Captain Wright sailed from England on 12 December 1834. Seringapatam returned to England from New Zealand on 4 September 1838 with 450 casks of whale oil.

===Whaling voyage #14 (1838–1842)===
Captain Edwin Courtney sailed from England on 29 October 1838, bound for Timor. Seringapatam was in the Timor Straits on 7 August 1839, and at Copang on 14 August. On 23 August Courtenay discovered a reef at that he named Seringapatam Reef for his ship.

On 17 March 1840 Seringapatam was at the Bay of Islands (New Zealand). By mid-1841 she was at Kosrae, and Sydney in October, with 2300 barrels. She returned to England on 13 March 1842 with 400 casks of oil.

===Whaling voyage #15 (1843–1847)===
Captain Brown sailed from England on 28 March 1843, bound for Timor and the seas off Japan. Seringapatam was reported to have been at Copang in 1843; there Brown was dead and her crew mutinous. Captain Lowell replaced Brown. She was at Guam in February 1845 and Sydney in April 1846 and again in June. Seringapatam apparently revisited Copang. She returned to England on 19 November 1847, with 240 casks or 1800 barrels. This was her last whaling voyage.

==Later career==
Seringapatams last voyage, per Lloyd's Register for 1849, was London-Sydney, with F. Lowell, master, and Chrichton, owner. Lloyd's Register for 1850 shows her with the same master and owner, but no trade, and she was absent from Lloyd's Register in 1851.

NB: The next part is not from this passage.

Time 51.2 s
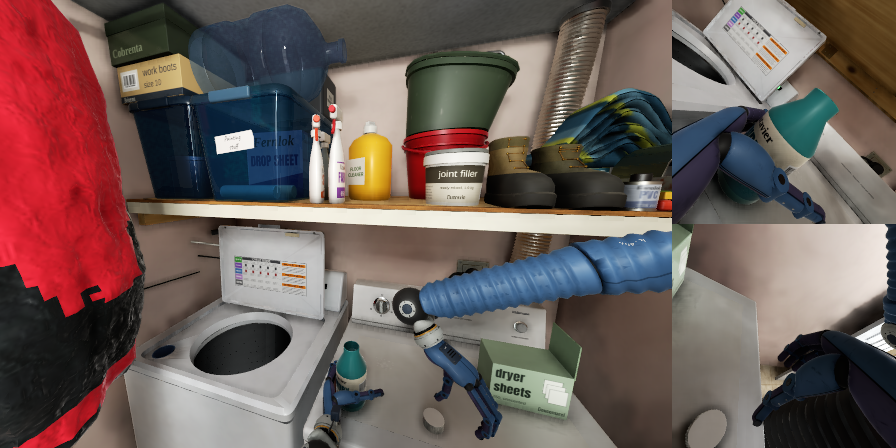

In 1852 Seringapatam returned to Lloyd's Register, still with Crichton, owner, but no master, and no trade, though she was listed as being at London. She also had had damages repaired in 1851.

| Year | Master | Owner | Trade | Notes and source |
|---|---|---|---|---|
| 1855 | Surflen | Chrichton |  | LR |
| 1860 | Humphrey | Turnbull | Shields–Aden | Homeport of Hartpool; damages repaired in 1856 and 1858, and a large repair in 1858; LR |
| 1861 | W. Ramsey J. Reeder | W. Ramsey M. Shaw | Hartpool–Hamburg Shields–Quebec | LR |
| 1865 | J. Reeder | M. Shaw | Shields–Quebec | LR |

==Fate==
Seringapatam is no longer listed in 1870.